沈玉柔闻言,打量沈清颜的目光里立刻带上了毫不掩饰的轻蔑与嫉妒交织的复杂情绪。她撇了撇嘴:“母亲,姐姐平日怯怯懦懦的,怕是连件像样的见客衣裳都没有,去了那般场合,万一失了礼数,岂不是连累我们沈家一起丢人?”

她这话看似担心家族声誉,实则是极力想将沈清颜排除在外。任何可能让她分薄关注的机会,她都不愿给。

王氏拍了拍沈玉柔的手,示意她稍安勿躁,转而对着沈清颜,语气带着不容置疑的安排:“柔儿考虑得是。清颜,你的衣裳首饰,我稍后会让针线房的人给你赶制两身新的,断不会让你失了体面。你只需跟紧你妹妹,少说话,多学着些规矩,莫要擅自行动,平白惹出笑话,记住了吗?”

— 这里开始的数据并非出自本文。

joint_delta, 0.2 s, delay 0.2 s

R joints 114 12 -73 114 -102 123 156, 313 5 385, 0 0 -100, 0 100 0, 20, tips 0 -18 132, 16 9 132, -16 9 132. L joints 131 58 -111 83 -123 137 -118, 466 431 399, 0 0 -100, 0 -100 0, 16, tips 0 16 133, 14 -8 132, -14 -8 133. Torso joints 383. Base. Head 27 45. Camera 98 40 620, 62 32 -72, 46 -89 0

字字句句,皆是敲打与限制,将她定位成一个沉默的、衬托红花的绿叶。

沈清颜心中冷笑。安国公府的请帖,恐怕多半是那位有一面之缘、承了她一次“搀扶之情”的老太君的手笔。那日她虽未表明身份,但“沈家女儿”四个字,足以让安国公府查到并送来这份邀请。这或许是老太君一丝善意的回馈,亦或是一次不动声色的观察。

而这份善意,到了王氏母女这里,却成了她们攀龙附凤的阶梯,甚至成了打压她的工具。

她面上却依旧是那副惶恐不安、受宠若惊的模样,微微屈膝,声音细若蚊蚋:“是,女儿谨记母亲教诲,定不会给妹妹和沈家丢脸。”她甚至适时地流露出一丝对盛大场合的畏惧和忐忑,完美符合她“怯懦庶女”的人设。

王氏见她如此“上道”,满意地点点头,挥挥手:“嗯,明白就好。下去吧,好生准备着。”

沈清颜依言告退,转身离开那喧闹奢华的正堂。

走出院门,将身后的欢声笑语隔绝开来。春日暖阳洒在身上,却带不起丝毫暖意。她抬起头,望向湛蓝的天空,目光沉静而幽远。

安国公府春日宴……那确实是一个机会,一个能让她走出沈府高墙,接触到更广阔天地、更重要人物的机会。王氏和沈玉柔只看到攀附权贵的虚荣,而她看到的,却是情报、人脉,以及……复仇棋盘上可能出现的新的棋子。

请帖并未明确指哪位小姐?

沈清颜唇角微不可察地轻轻一勾。

是啊,风波将至。而这风,最终会吹向何方,又岂是王氏母女所能完全掌控的?

她拢了拢衣袖,缓步走向自己那偏僻的院落,心中已开始悄然盘算。宴无好宴,届时,恐怕不会如王氏母女所想的那般风平浪静。